Loving the Books of Ashley Herring Blake

Back at the end of 2018 I was able to read an advance copy of Ashley Herring Blake’s The Mighty Heart of Sunny St. James. It was the first I had heard of this author who writes both Middle Grade and YA, but I immediately knew that Blake was an author that I had to get to know better. I finally managed to find the time to read Ivy Aberdeen’s Letter to the World and it was just so good! Not surprising at all the Blake was given a Stonewall Honor Award for this book.

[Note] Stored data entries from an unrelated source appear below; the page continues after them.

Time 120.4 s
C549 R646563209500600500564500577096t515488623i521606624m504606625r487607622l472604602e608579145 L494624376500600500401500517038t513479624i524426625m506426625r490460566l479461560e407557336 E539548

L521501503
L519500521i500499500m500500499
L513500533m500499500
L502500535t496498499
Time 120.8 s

Blake’s books are ones that not everyone might pick up if they are not encouraged. She writes middle grade LGBTQ+ books featuring young girls who are not sure how they feel about boys or girls (spoiler – they like girls). But there is so much more to these books than that and I just wish that more people would read them! Blake creates characters who are trying to figure themselves out. These are coming-of-age stories that just also happen to be coming out stories. I fell in love with both protagonists and know that many middle grade students would empathize with the journeys that these girls are going on. Both books deal with the fear of what others might think of you and how sometimes that seems like a more important issue than what you think of yourself.

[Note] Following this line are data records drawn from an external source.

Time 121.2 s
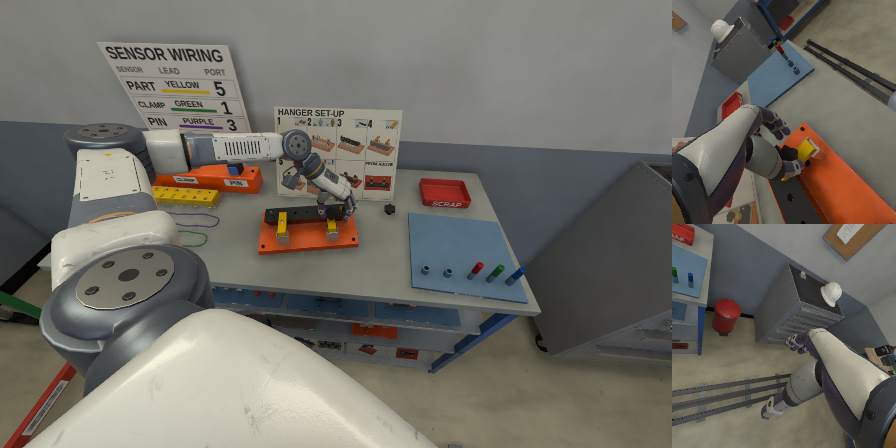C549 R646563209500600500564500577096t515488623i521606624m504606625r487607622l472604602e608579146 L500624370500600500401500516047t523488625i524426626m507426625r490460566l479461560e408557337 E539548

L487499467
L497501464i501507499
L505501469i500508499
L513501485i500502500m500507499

In The Mighty Heart of Sunny St. James, Blake opens with 12 year old Sunny St. James going in for a heart transplant. She needs the new heart to survive, but has turned her surgery into a personal rebirth. She wants to actually live again. She wants to experience life, find a new best friend (after having been stabbed in the back by her old one), and her big wish is to kiss a boy for the first time. The surgery is a great success, but when she wakes up, not only does she have her three goals to go after, but her mysterious mother who abandoned her 8 years earlier has shown up again.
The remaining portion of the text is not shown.